Am besten ist es selbstverständlich, wenn Schweißflecken erst gar nicht entstehen. Da es sich beim Schwitzen jedoch um einen notwendigen und wertvollen körperlichen Vorgang handelt, lässt sich dieser nicht verhindern oder effektiv unterdrücken.

Ein erster Schritt hin zu geringer ausgeprägten Schweißflecken kann der Umstieg von einem Deodorant auf ein Antitranspirant sein. Diese Pflegeprodukte verhindern die Absonderung von Schweiß aus den Drüsen, indem sie sie verschließen. Da die Wirkung eines Antitranspirants jedoch meist nicht zu einhundert Prozent verlässlich ist und schon nach wenigen Stunden schwinden kann, eignen sich diese Mittel kaum, um Schweißflecken gänzlich zu verhindern.
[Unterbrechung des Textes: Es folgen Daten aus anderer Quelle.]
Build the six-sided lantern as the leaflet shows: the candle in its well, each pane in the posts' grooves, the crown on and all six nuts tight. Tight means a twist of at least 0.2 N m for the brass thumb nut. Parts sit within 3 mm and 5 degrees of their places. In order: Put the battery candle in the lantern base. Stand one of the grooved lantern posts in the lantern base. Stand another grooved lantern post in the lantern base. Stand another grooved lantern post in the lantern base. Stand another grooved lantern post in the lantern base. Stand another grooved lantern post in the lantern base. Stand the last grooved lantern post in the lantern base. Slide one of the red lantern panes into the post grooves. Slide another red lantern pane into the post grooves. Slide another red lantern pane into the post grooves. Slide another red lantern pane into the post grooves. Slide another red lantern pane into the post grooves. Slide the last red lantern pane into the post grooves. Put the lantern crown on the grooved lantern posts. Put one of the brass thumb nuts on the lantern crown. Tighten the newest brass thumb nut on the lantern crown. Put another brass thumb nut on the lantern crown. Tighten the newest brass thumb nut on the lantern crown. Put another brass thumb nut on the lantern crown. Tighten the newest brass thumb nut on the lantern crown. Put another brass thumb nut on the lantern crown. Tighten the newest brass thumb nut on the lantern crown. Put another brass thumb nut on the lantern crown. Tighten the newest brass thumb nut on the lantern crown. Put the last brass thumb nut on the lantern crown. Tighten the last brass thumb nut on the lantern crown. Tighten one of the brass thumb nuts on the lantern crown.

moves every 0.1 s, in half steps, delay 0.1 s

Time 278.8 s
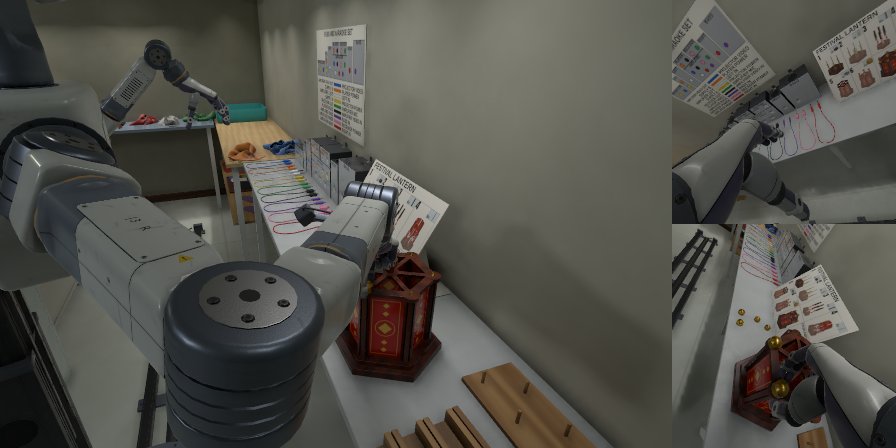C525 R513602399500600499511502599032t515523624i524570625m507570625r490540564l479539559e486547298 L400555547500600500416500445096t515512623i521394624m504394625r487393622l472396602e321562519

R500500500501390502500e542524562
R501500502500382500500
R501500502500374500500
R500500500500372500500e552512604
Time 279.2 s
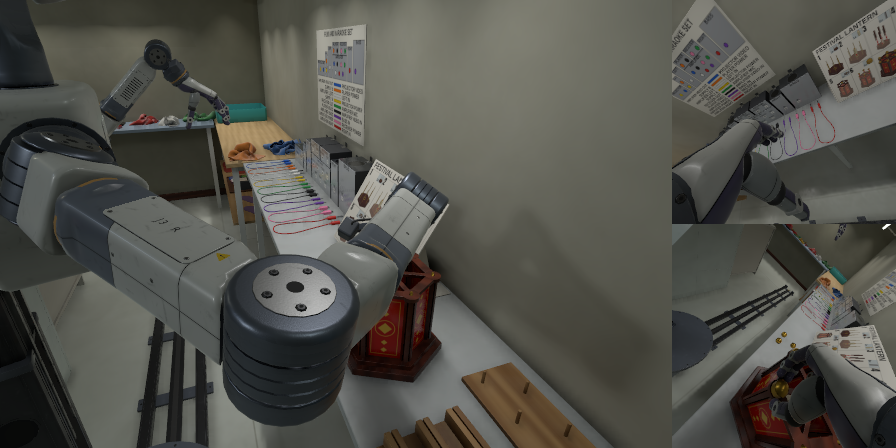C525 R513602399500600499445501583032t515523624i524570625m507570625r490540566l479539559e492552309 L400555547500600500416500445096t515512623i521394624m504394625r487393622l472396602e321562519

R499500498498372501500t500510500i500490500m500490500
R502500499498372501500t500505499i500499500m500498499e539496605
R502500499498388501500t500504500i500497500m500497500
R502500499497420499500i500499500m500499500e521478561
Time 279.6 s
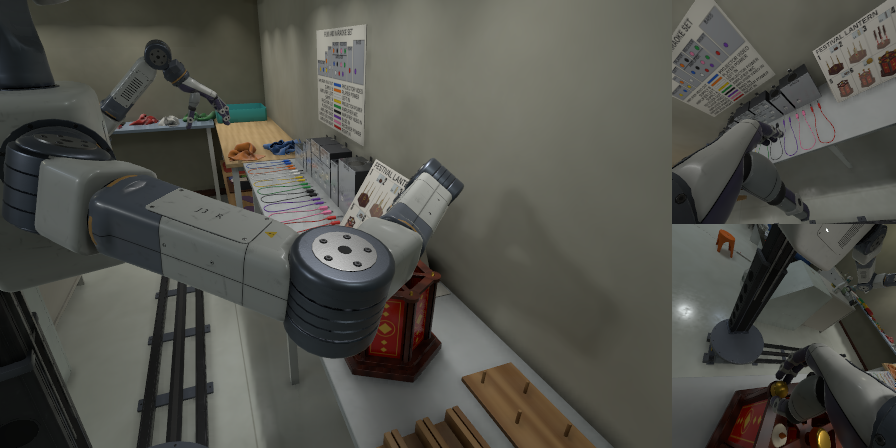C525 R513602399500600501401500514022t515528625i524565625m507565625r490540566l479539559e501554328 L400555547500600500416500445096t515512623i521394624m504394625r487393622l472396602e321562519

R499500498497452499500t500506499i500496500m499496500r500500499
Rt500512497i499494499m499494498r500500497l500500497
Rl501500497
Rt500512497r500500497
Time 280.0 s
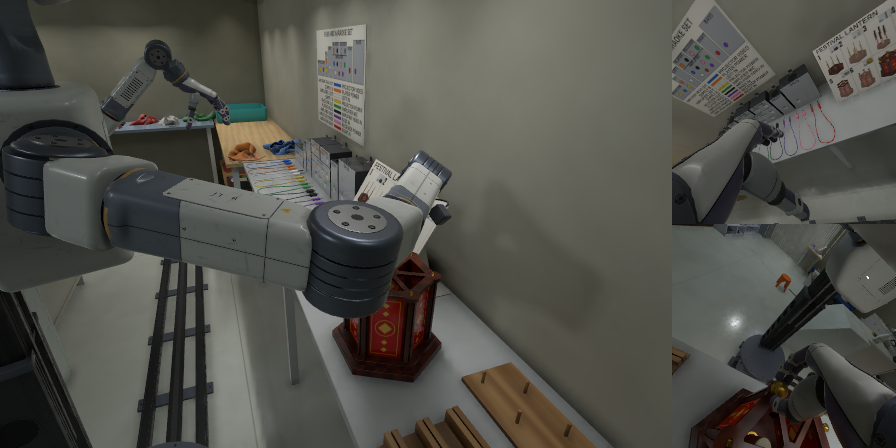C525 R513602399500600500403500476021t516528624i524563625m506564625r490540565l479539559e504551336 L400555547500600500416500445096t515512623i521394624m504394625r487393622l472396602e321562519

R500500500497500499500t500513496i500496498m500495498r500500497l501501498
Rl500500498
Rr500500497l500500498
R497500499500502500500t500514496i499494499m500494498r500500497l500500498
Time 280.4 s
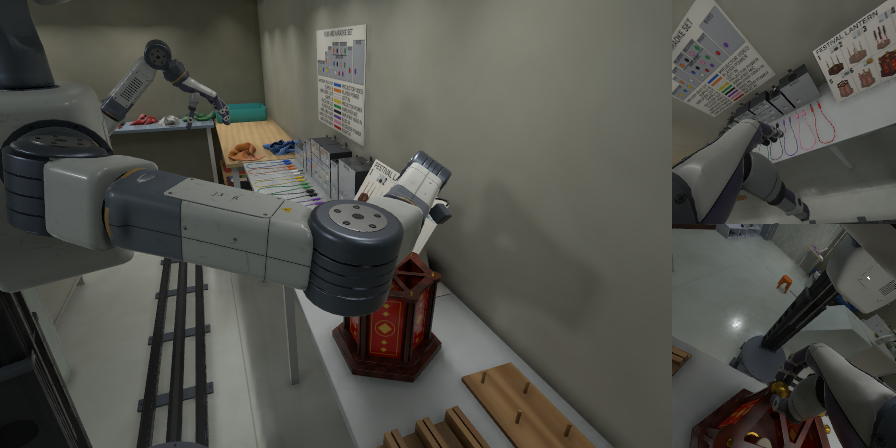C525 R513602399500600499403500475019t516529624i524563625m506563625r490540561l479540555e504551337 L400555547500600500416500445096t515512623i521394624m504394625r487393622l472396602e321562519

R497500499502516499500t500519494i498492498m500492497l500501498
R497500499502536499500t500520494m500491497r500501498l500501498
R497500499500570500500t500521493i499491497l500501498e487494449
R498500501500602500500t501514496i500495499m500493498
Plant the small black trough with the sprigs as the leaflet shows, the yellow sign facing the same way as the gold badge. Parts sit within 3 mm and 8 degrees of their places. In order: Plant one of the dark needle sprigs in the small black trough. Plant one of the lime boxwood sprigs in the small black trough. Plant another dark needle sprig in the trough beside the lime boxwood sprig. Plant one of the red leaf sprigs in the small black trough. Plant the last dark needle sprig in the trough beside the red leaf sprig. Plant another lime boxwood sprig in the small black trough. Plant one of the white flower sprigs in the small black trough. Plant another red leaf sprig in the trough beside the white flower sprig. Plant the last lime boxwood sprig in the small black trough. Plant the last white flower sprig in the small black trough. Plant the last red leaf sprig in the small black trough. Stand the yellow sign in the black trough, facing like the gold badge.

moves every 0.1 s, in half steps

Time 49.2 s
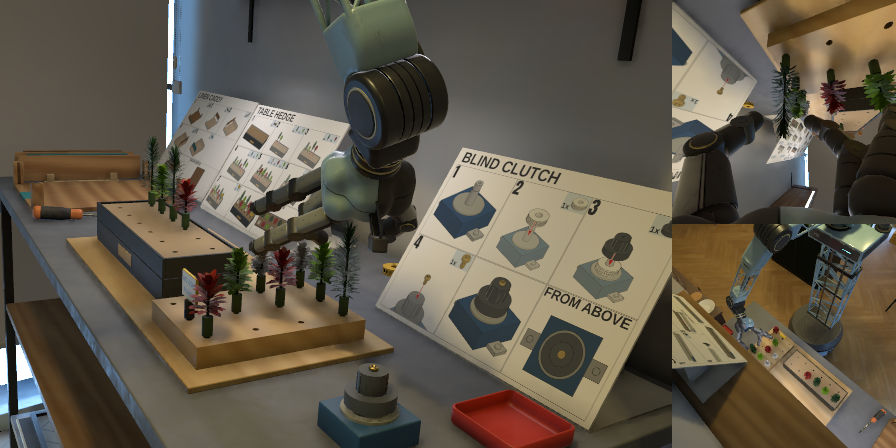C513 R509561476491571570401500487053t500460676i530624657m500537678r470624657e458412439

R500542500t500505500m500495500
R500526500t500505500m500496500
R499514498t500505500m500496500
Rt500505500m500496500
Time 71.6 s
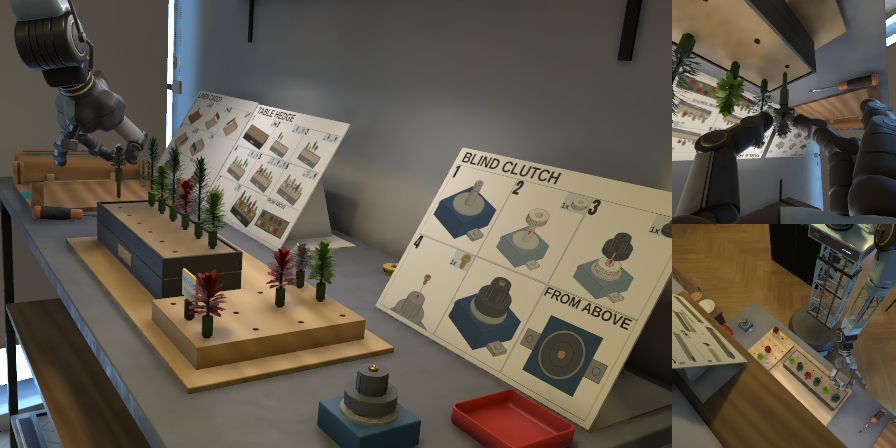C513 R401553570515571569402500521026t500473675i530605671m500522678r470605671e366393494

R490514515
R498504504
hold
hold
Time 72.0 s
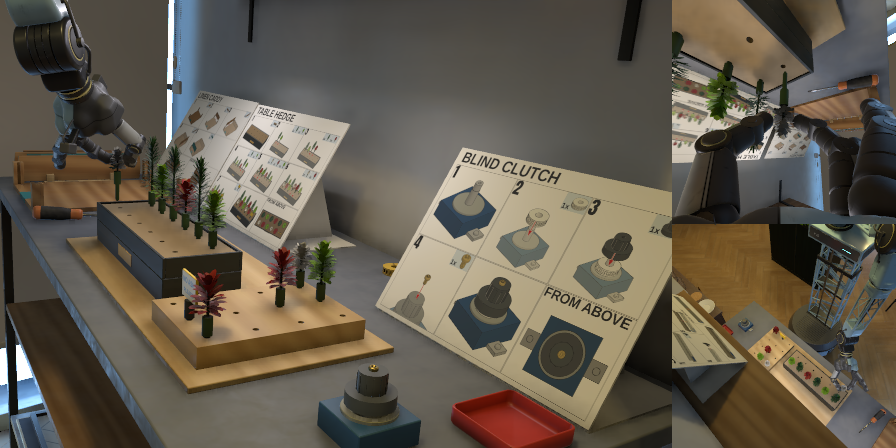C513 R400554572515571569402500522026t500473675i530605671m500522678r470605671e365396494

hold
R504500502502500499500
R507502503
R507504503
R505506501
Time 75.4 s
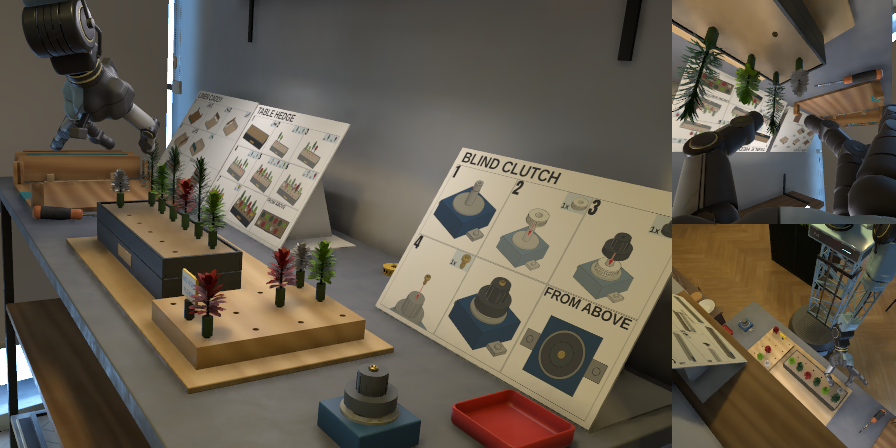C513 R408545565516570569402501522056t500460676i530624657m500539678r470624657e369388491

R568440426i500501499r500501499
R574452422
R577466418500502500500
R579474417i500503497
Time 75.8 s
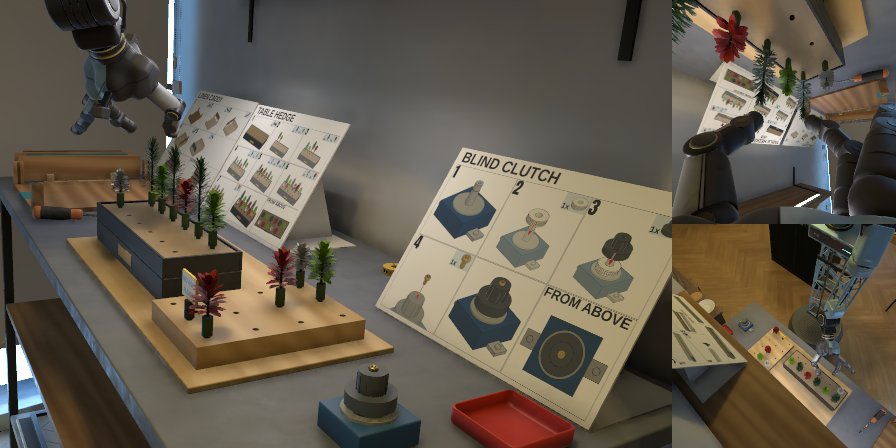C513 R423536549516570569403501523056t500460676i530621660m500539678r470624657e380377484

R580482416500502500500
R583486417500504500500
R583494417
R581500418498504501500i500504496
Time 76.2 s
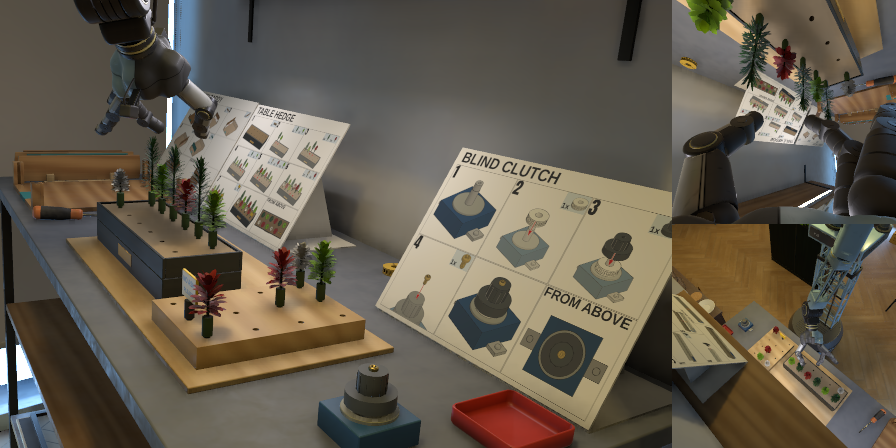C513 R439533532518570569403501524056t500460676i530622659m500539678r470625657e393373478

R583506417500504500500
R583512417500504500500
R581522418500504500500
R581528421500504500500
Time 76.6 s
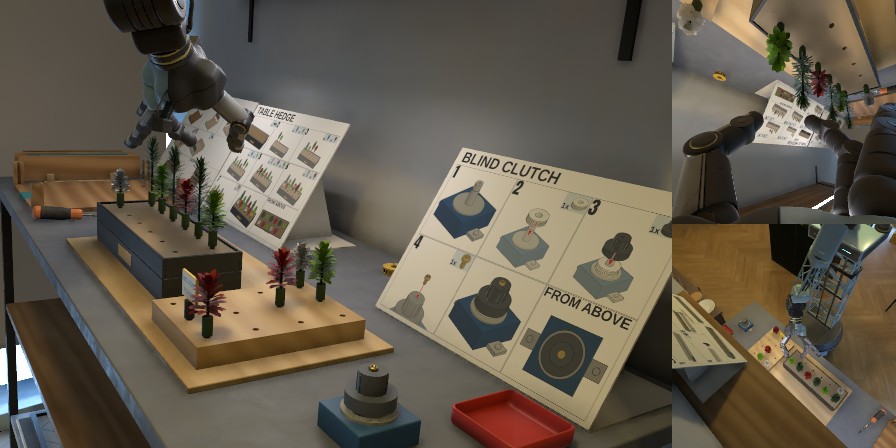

Tatsächlich sinnvoll im Kampf gegen Schweißflecken unter den Achseln können sogenannte Achselpads sein. Hierbei handelt es sich um saugfähige Pads, die auf den Stoff im Achselbereich geklebt werden können. Während des Tragens verhindern sie den Kontakt von Schweiß und Kleidungsstück, was der Bildung von Schweißflecken effektiv vorbeugen kann.